I have the following dataframe df
, where the variable types
corresponds to up to 3 types for each ID (the dataset has approximately 3000 rows):
ID types grade num
a01 a,b,c 7.1 1
a02 c,d 7.7 3
a03 c 7.3 4
a04 a,c,f 7.9 5
a05 a,c,e 6.7 3
I want to create a scatterplot, where the x axis corresponds to the num
column, the y axis corresponds to the grade
and the color of each point corresponds to its type, similar to this: https://i.sstatic.net/vWmVK.png
However, since types
has more than one value, I'm struggling to plot it. If types only had one type, I know I could simply do geom_point(aes(colour = types))
, but since it can have up to 3, I don't know how to proceed.

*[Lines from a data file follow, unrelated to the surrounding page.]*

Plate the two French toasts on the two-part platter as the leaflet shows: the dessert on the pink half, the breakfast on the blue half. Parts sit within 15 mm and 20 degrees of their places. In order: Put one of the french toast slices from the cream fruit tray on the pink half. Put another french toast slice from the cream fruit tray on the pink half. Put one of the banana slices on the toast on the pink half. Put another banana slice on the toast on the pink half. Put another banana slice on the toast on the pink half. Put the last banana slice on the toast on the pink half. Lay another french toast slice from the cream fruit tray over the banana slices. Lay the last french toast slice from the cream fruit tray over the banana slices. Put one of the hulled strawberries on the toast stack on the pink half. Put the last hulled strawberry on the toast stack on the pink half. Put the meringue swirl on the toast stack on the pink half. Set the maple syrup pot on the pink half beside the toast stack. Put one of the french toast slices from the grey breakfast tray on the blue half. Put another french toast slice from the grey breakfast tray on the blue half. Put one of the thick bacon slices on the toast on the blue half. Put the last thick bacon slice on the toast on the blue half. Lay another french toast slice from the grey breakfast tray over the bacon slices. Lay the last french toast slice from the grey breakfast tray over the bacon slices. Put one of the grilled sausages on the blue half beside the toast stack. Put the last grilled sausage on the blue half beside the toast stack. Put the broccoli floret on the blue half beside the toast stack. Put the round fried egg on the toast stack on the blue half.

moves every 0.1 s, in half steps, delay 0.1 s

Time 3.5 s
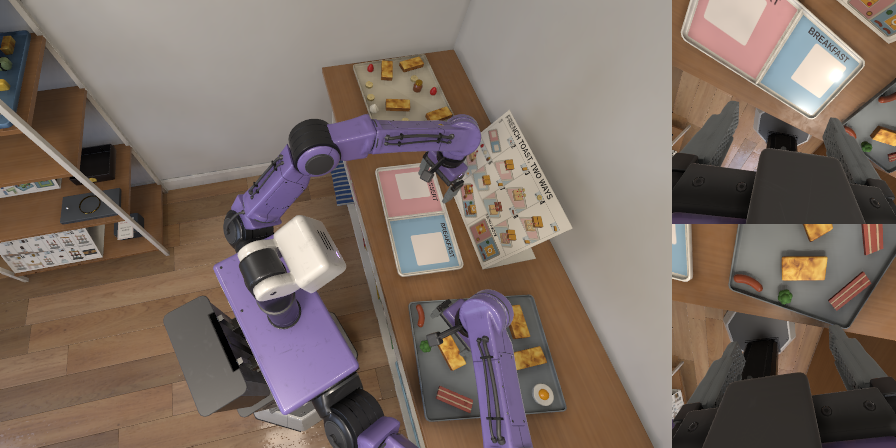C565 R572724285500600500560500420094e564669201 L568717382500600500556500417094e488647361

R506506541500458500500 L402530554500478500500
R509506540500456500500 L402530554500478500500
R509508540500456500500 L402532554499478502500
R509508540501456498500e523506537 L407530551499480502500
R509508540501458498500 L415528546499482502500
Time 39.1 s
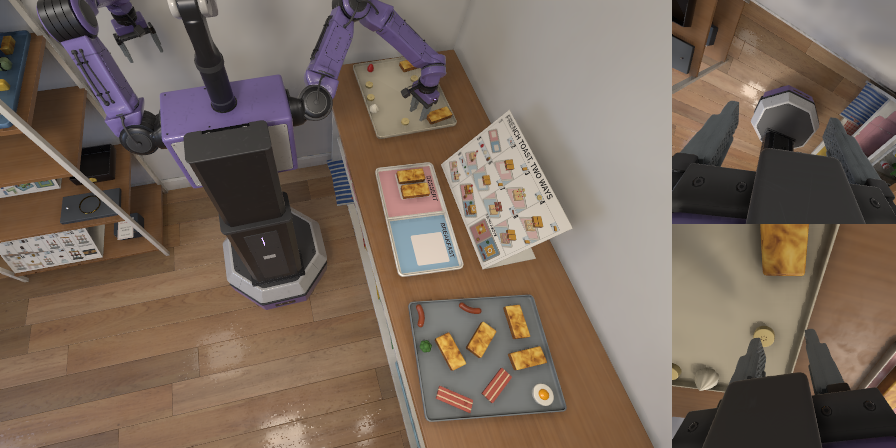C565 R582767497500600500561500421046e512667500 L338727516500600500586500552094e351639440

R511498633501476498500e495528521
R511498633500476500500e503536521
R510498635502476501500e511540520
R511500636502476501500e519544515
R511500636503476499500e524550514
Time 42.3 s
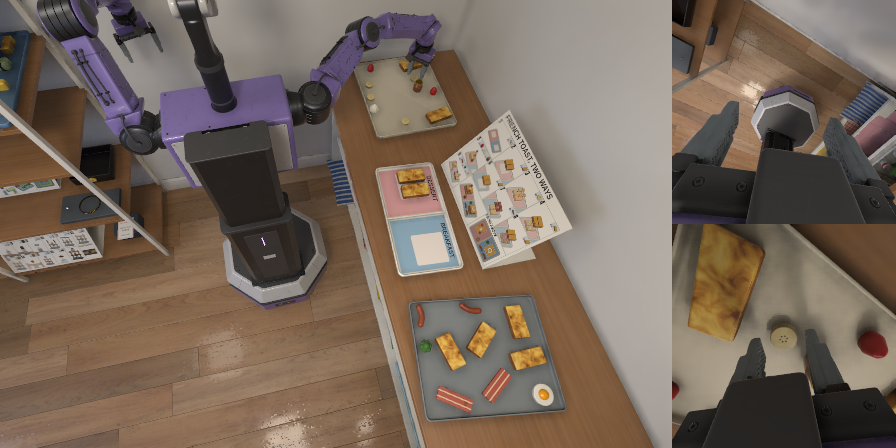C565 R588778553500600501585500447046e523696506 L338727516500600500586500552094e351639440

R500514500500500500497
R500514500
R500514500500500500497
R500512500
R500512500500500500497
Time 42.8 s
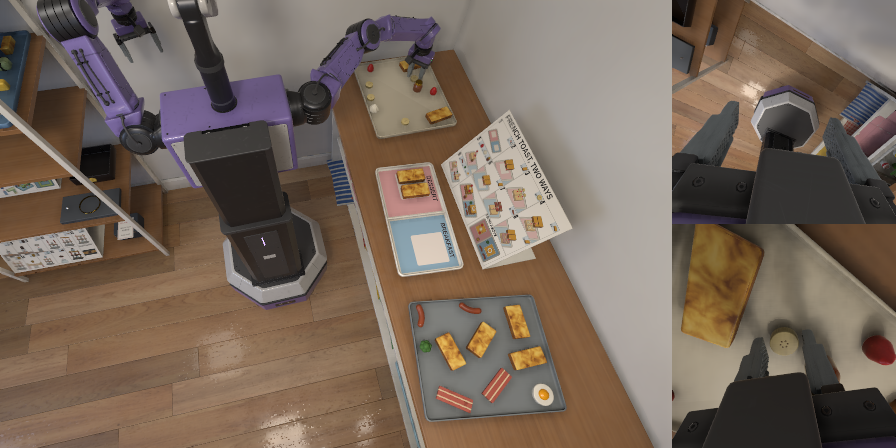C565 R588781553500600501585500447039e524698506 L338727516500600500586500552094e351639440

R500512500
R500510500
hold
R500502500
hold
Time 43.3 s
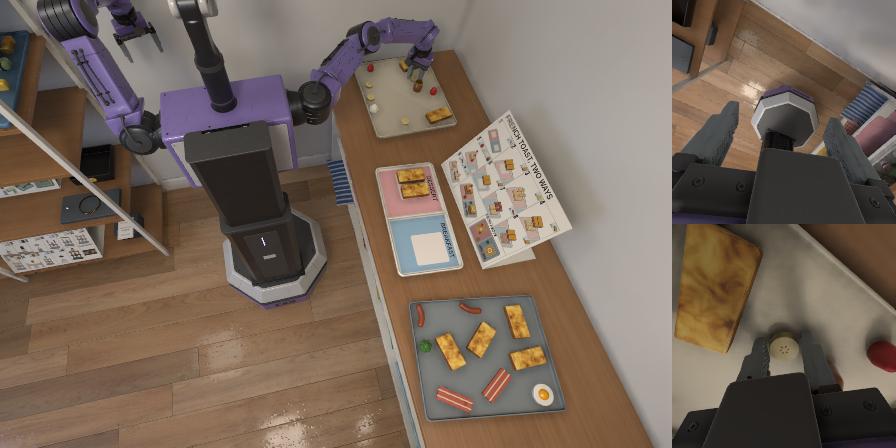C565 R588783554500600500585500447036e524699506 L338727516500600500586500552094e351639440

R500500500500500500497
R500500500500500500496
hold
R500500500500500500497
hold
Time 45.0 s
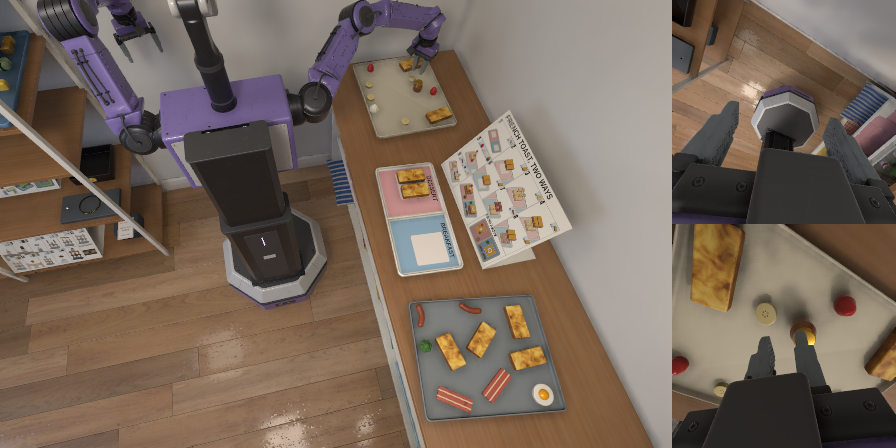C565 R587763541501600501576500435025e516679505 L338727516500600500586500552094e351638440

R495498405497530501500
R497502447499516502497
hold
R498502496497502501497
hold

I like tidyr::separate_rows
which by default will split the column in question into multiple rows for each separate value it detects.
library(tidyverse)
df1 %>%
separate_rows(types) %>%
ggplot(aes(num, grade, color = types)) +
# geom_point() + # points are overplotted
geom_jitter(width = 0.1, height = 0.1)
Or more minimally:
ggplot(tidyr::separate_rows(df, types), aes(num, grade, color = types)) +
# geom_point() + # points are overplotted
geom_jitter(width = 0.1, height = 0.1)